June 13, 2018
I had an appointment with the Radiation Oncologist today. I will be doing the daily radiation treatments at another facility other than the hospital downtown. This is something of a relief – traffic will be a little easier and I don’t have to worry about parking. Although, while I was downtown for the 1st appointment, I learned that they had parking validation for people doing treatment. Either way, I’m saved the time and stress of a drive downtown.

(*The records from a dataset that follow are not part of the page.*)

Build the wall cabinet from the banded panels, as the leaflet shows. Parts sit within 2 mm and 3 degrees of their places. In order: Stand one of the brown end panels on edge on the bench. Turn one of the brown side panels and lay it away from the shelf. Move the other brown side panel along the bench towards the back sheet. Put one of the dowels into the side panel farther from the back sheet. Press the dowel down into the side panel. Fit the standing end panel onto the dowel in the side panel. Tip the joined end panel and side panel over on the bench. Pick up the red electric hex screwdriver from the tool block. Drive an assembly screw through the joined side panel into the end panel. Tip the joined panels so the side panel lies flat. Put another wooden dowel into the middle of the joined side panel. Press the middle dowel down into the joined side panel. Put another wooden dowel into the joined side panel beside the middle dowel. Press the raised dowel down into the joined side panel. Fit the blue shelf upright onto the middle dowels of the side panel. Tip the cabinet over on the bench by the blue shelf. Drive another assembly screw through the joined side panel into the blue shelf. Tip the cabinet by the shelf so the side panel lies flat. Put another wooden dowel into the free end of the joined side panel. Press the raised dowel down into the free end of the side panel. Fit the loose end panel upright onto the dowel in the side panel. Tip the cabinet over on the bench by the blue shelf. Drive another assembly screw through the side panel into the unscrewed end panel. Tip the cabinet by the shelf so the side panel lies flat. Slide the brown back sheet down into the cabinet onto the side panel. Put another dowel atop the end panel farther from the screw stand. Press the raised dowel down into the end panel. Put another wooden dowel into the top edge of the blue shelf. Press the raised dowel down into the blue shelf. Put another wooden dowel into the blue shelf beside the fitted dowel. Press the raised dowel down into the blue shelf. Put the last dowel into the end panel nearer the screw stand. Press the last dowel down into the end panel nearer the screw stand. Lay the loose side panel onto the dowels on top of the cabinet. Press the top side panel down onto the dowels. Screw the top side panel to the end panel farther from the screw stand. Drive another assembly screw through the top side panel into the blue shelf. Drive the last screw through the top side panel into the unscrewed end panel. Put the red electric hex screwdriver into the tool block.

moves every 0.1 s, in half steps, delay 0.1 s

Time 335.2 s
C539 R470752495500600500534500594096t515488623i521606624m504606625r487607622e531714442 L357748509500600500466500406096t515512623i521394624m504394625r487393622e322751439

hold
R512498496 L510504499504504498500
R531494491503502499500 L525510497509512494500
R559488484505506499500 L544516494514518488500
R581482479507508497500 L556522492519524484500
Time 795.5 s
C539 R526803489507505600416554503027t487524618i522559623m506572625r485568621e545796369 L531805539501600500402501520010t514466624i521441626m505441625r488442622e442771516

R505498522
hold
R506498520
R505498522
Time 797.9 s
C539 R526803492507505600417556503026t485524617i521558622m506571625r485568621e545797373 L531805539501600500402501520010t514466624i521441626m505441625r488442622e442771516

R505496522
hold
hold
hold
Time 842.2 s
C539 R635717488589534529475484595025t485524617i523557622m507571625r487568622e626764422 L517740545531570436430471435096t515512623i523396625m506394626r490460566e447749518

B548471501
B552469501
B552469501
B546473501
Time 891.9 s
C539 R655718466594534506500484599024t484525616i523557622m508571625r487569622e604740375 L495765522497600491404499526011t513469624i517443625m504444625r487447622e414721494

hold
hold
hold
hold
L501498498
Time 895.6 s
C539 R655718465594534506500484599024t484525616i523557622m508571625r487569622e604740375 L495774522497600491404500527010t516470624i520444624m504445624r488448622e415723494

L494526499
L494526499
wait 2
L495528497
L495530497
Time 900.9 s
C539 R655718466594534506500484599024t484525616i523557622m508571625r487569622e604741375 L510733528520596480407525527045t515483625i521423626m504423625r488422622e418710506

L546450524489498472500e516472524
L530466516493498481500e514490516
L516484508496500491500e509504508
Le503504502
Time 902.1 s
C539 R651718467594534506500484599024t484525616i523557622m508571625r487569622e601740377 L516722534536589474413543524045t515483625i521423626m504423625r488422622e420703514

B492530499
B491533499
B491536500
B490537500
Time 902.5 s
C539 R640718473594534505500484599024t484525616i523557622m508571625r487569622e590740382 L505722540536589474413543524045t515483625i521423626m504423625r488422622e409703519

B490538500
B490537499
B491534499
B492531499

The Radiation Oncologist (RO) checked my incisions and range of motion before declaring me fit to start treatment. Because I will be having these treatments at a different facility, I will need another appointment tomorrow to finish the planning. As part of that appointment, they do a new CT scan to ensure they know the current “lay of the land” post-surgery. She also wants to do a new PET Scan to look at two Level 3 lymph nodes that were noted previously and were not removed or biopsied. The PET will be done downtown. It’s currently scheduled for the end of the month, but they’re working on moving it up. This means that I need to start my protein-only diet now in case they are able to move the date.
I’m concerned about the issues she’s noted with my lymph nodes. They removed all of the axillary nodes in my right armpit during surgery. There were 20 of them. Apparently, there is still what they call a Level 3 node in my right chest that was identified previously as positive for cancer. This one is under my right pec. I think this is called a sentinel node. I’m not 100% on the terminology.
I also have a hilar node on the other side of my chest that lit up like a Christmas Tree during my first PET scan, which pretty much threw my Medical Oncologist for a loop back in November because we didn’t expect any issues on that side of my body. Hilar means that it’s at my lung root. Since then, both the Surgeon and Medical Oncologist (MO) have stated that they believe that this left side hilar node is an infectious node (meaning it was enlarged and inflamed because I had been sick for 4 months) and that it’s not a cancer concern. It’s not been biopsied, and that’s in part because it’s a deep node and hard and in a hard place to get to for a biopsy without causing problems along the way. Additionally, these nodes were like 6 mm back in November and are now like 3 or 4 mm. This was discussed with the Pulmonary group when I had the 1st PET scan back in November. If it’s still active in the new PET, it sounds like we’re going to schedule another surgery to biopsy it. What I don’t understand is that if they already had me on the table unconscious for surgery, why not just remove the one under my pec and and/or get a biopsy of the hilar nodes so I don’t have to go back in for yet another surgery.
Another concern the RO raised was that one of the lymph nodes in my armpit seems to have gotten bigger while the largest one, the one with the biopsy clip, got smaller. I was confused by these results, too, when I read them. I didn’t raise it because I wasn’t hearing any other issues with nodes until now from either the Surgeon or the MO. Another piece of this is that she said that it appeared that the cancer “escaped” this Level 3 node and was growing into the surrounding tissue. I don’t remember hearing this previously, so I’ll be making some calls tomorrow morning.
The RO said that radiation takes care of microscopic cancer, not cancer that’s already turned into a tumor. So IF these lymph nodes are still there and still positive for cancer, they likely won’t be resolved with radiation alone. That’s not comforting. I know I’m on Herceptin until February, which is the chemo/not chemo that attacks metastatic cancer. However, now I’m wondering what happens if that doesn’t finish the job. This concerns me because I *just* saw the Medical Oncologist last week and we discussed the chemo treatment plan following the tumor board. I’m really wishing I’d have followed through with medical school right now.